The case for cryptocurrencies in the country was given a boost by the appointment of a long-time Bitcoin enthusiast, Joe Mucheru as the Cabinet Secretary for ICT. Joe was one of the founders of BitPesa, a startup that uses cryptocurrencies to make cross-border transfers cheaper and faster. BitPesa has received investment from renowned crypto-focused VC firms such as New York-based Pantera Capital whose founder, Dan Moorehead, serves on the startup’s board.

While the cryptocurrency industry hasn’t exactly taken root in Kenya yet, in some African countries, trading in cryptocurrencies is strictly prohibited. These include the southern African country of Namibia, where retail outlets are forbidden to accept cryptocurrencies, as well as the north African countries of Morocco and Algeria. In Algeria particularly, not only is trading in cryptocurrencies prohibited: possessing them is illegal.

Positive signs from the economic giants

It’s not all doom and gloom however, as some African countries have been quite progressive and ready to support cryptocurrencies and blockchain technology as well. Leading this group are the continent’s two largest economies, Nigeria and South Africa.afr

In South Africa, the Reserve Bank released a whitepaper that stated that while cryptocurrencies are not recognized as legal tender, citizens are free to buy, sell and store them. This has led to the emergence of a number of exchanges in the country which accept various payment methods, including bank transfers.

In Nigeria, the government was initially apprehensive of cryptocurrencies, at one point warning commercial banks against serving crypto-related businesses. However, as citizens’ interest grew, the government became friendlier and currently, citizens are free to trade cryptocurrencies. However, no official legal framework has been set up.

Cryptocurrency exchanges have targeted the country and the citizens have a number of options. They include Paxful, NairaEx and Luno. According to one Joe Chinedu, the cryptocurrency industry has grown by leaps and bounds over the past two years in the country. Joe, who runs a Bitcoin forum where traders share insights and ask questions, has been trading Bitcoin since early 2017 when Local Bitcoins was the only option. The number of traders has increased and it only takes a few minutes after placing a sell order to sell one’s cryptocurrency stash.

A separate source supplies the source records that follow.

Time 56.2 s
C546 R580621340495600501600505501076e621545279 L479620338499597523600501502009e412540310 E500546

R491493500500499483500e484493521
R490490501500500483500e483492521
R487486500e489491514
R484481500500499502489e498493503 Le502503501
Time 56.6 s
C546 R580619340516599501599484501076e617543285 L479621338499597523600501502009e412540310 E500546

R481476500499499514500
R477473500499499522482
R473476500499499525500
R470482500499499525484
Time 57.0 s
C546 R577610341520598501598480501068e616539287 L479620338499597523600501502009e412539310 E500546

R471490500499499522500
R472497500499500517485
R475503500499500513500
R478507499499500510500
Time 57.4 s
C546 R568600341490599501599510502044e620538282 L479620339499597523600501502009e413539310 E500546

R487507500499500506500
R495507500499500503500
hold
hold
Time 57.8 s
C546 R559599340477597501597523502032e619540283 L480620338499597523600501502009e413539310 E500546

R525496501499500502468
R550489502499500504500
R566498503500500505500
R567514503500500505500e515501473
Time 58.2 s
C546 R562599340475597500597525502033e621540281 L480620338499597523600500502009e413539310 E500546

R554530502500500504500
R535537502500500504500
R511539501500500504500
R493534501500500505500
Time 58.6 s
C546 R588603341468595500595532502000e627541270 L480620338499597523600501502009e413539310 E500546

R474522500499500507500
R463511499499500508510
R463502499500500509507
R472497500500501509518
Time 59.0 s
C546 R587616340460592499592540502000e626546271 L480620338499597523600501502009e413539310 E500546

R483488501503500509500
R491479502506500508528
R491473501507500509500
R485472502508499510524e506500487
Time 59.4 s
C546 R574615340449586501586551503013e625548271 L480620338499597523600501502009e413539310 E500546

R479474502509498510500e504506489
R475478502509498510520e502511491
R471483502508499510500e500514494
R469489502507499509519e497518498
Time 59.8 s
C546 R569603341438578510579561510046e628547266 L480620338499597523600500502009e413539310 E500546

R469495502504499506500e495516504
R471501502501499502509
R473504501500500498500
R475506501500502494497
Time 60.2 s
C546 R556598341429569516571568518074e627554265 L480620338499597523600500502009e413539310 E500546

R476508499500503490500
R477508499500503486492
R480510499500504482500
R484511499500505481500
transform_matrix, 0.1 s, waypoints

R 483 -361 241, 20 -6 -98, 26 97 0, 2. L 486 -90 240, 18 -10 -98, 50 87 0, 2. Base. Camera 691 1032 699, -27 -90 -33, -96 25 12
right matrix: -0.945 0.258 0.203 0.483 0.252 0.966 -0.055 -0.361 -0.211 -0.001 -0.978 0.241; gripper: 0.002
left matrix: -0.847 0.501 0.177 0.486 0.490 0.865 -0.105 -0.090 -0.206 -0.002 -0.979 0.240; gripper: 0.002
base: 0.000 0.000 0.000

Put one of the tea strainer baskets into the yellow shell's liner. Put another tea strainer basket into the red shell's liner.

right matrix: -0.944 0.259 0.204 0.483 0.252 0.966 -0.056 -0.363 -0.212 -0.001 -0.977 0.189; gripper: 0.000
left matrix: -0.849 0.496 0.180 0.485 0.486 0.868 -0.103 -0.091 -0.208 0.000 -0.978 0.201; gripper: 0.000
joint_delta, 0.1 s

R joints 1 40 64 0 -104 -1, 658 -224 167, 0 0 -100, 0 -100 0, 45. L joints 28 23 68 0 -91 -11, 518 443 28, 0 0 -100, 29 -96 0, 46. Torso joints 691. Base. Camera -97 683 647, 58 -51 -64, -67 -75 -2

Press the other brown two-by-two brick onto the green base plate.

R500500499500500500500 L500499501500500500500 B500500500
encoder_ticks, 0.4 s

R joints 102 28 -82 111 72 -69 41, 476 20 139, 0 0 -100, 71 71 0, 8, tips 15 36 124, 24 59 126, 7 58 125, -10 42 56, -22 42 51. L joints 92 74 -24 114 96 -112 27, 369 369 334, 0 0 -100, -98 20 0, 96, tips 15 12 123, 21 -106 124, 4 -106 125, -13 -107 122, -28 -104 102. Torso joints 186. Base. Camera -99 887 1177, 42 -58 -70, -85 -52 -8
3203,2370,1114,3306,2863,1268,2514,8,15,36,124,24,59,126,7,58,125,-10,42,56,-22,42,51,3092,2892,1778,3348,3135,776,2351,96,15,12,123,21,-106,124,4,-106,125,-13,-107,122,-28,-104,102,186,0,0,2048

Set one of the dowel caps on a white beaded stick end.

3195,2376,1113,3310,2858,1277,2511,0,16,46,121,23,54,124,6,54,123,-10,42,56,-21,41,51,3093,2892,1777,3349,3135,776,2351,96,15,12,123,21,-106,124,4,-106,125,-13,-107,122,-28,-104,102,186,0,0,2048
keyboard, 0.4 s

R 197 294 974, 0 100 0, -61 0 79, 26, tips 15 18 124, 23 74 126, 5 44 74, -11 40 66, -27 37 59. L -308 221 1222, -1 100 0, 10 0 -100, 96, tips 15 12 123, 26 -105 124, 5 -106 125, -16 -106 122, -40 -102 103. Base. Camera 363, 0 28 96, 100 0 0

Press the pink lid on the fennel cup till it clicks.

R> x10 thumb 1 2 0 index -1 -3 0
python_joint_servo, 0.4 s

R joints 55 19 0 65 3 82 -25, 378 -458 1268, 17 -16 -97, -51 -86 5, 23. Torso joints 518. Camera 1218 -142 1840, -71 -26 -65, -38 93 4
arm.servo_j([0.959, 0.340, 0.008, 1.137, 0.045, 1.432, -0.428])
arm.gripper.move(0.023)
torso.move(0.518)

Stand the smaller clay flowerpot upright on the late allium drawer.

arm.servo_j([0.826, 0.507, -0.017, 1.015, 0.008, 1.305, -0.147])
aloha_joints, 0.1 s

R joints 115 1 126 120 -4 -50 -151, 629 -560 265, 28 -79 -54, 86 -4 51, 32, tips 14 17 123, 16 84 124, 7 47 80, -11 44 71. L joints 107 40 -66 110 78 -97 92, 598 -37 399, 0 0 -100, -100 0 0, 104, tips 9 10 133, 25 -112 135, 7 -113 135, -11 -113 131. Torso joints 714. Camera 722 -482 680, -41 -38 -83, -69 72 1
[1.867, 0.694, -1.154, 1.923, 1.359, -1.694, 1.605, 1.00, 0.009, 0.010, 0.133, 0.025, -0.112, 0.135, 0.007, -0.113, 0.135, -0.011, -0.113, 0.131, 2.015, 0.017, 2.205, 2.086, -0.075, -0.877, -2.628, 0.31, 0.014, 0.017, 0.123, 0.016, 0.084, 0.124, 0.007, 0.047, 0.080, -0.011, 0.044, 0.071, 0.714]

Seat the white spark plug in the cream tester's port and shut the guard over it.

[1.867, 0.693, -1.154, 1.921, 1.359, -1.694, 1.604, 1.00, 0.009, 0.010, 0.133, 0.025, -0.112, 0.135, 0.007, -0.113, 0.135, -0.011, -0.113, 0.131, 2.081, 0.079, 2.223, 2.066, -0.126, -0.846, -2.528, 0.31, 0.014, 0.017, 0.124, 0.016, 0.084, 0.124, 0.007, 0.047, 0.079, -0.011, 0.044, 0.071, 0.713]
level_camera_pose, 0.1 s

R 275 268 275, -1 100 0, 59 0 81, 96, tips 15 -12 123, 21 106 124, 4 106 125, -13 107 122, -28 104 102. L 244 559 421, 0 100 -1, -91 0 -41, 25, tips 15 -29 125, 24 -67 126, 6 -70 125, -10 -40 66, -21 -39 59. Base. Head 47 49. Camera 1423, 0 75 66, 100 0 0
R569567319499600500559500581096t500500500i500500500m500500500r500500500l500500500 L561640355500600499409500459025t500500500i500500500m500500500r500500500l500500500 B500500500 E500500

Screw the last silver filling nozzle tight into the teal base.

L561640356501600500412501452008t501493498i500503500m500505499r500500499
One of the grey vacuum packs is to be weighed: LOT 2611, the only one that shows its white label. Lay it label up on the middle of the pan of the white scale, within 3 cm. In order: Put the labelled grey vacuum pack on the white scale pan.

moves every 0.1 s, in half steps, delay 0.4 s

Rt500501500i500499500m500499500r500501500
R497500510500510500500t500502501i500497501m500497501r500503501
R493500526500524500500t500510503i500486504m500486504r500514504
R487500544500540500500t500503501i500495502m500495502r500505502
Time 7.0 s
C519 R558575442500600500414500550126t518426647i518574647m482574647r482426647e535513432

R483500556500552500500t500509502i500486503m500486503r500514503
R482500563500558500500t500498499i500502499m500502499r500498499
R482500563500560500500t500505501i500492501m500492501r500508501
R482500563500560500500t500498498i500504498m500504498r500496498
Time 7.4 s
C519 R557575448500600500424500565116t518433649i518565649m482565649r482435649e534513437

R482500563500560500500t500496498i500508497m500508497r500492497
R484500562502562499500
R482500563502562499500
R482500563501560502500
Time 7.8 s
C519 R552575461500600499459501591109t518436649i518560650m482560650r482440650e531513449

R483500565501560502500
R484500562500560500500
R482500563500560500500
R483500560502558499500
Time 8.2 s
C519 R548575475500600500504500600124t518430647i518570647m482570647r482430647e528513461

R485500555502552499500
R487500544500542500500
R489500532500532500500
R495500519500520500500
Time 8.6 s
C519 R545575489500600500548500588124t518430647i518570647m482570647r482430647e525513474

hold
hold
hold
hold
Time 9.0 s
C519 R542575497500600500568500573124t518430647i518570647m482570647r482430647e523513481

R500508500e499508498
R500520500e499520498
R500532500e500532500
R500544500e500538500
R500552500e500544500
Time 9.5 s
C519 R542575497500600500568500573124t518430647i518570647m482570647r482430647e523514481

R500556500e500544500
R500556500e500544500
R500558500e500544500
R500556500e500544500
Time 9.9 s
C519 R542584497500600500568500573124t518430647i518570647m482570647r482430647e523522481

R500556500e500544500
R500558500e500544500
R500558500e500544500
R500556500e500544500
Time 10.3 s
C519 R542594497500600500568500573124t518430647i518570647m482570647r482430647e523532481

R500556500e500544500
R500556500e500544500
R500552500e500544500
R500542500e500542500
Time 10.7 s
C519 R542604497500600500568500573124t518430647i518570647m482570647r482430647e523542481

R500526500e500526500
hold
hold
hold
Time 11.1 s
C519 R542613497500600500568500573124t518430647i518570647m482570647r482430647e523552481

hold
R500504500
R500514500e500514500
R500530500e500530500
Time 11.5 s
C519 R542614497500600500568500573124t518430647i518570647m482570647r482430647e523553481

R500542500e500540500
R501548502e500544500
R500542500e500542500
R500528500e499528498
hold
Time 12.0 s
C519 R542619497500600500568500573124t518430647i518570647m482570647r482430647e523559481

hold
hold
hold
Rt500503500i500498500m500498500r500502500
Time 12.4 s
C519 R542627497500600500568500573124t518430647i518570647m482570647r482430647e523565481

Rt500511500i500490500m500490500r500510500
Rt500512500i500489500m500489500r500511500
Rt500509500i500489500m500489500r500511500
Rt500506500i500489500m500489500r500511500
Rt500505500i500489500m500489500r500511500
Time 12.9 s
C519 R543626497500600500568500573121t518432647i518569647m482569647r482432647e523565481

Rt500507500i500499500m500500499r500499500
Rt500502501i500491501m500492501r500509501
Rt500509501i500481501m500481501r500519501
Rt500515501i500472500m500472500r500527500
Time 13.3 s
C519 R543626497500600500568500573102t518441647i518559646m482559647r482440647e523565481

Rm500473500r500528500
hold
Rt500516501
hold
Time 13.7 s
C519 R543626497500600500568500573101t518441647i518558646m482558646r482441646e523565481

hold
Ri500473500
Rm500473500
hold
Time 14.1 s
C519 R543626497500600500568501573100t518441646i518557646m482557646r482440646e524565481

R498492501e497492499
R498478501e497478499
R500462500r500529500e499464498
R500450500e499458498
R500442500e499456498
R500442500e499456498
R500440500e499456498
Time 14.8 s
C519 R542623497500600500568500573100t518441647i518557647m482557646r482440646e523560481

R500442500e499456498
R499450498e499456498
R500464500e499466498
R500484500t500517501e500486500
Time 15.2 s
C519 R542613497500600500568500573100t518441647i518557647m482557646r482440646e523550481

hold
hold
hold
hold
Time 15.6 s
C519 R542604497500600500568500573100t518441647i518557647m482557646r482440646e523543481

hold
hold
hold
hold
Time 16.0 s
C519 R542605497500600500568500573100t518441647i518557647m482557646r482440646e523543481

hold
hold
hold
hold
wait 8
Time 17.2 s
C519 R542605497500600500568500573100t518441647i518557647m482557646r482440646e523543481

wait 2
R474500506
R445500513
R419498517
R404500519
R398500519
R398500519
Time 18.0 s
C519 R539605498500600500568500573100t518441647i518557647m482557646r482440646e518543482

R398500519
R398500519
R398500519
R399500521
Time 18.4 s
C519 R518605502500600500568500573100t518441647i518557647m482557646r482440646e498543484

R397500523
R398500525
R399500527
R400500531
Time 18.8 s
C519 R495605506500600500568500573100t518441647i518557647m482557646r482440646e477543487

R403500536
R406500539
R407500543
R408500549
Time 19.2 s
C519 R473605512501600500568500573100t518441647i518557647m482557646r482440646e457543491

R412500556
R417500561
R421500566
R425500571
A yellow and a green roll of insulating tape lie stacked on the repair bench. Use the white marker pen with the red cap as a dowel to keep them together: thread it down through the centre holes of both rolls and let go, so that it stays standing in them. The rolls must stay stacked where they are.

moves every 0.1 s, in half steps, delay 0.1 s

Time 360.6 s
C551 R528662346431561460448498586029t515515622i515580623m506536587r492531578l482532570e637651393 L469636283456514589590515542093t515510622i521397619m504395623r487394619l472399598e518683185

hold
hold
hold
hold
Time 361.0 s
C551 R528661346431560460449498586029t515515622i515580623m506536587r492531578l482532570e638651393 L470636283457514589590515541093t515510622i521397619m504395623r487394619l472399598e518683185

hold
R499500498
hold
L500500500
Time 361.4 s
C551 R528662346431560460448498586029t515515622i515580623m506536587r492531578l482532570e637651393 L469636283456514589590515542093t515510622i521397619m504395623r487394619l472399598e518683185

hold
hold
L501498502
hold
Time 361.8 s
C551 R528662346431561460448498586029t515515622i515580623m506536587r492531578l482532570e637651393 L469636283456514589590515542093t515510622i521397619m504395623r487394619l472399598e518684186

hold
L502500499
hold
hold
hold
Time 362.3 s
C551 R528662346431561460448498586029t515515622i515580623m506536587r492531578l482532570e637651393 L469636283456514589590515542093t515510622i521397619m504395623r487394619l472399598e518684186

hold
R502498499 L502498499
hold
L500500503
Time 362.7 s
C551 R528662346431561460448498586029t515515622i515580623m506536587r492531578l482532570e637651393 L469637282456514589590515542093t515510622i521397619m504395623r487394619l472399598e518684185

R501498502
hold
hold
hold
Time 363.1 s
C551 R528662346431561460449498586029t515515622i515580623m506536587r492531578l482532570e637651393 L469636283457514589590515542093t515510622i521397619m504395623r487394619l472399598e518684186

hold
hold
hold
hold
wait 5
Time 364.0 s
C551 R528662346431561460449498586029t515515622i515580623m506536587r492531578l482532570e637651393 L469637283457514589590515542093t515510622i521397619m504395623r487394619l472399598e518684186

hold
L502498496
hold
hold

The industry still has a long way to go, Joe states, revealing that he hopes in the next few years, retail establishments will accept cryptocurrencies more. Currently, he can ‘count the number of establishments which accept Bitcoin on one hand,’ he states.

Africa lags behind the other continents in cryptocurrency adoption. However, the continent can become a force to reckon with as soon as the governments recognize the great opportunity cryptocurrencies can offer in a continent where a majority of people lack access to banking institutions.

It’s an exciting time ahead for the continent.

The author is not invested in digital assets.